Our models explore applications in information fusion and knowledge discovery, bringing ideas of animal visual processing, learning, and recognition to models of image processing, learning, and pattern recognition and classification.
Self-organizing knowledge discovery
Knowledge discovery mechanisms allow a recognition and classification system to extract underlying associations among the classes it learns to identify. These mechanisms can be used to construct a hierarchical knowledge structure that represents information embedded in the processed data. This knowledge structure has the potential of taking an active role in the learning process; for example, the system could use recently acquired knowledge to improve its category learning. Designing a system that simultaneously learns to classify while extracting a knowledge structure raises questions such as how early in the learning process self-organized associations will be reliable enough to discover relationships among the classes.
Recognition and classification systems capable of discovering a knowledge structure in training data may take advantage of newly discovered rules to improve their performance. Design questions include when, how, and to what extent the continuously evolving knowledge structure should affect classification learning. Additionally, should the enhancement process modify previously learned elements, create new ones, or only bias the classification result?

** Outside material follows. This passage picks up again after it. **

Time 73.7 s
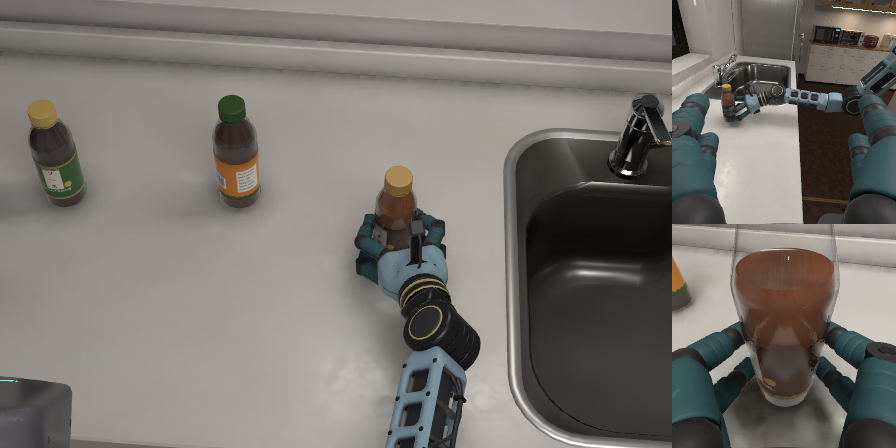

Distributed internal representation of information in a recognition and classification system is essential for both self-organizing knowledge discovery and rule-based inference. In order to integrate benefits of rule-based inference into systems using ART, without sacrificing memory compression, stability, or fast online learning, distributed learning rules need to meet certain criteria. Distributed code representations should be used as early as possible during training to enable rule extraction and rule-based inference; but how is it possible to guarantee a stability-plasticity balance, in particular at initial stages during which most of the critical learning takes place and distributed predictions are not necessarily accurate?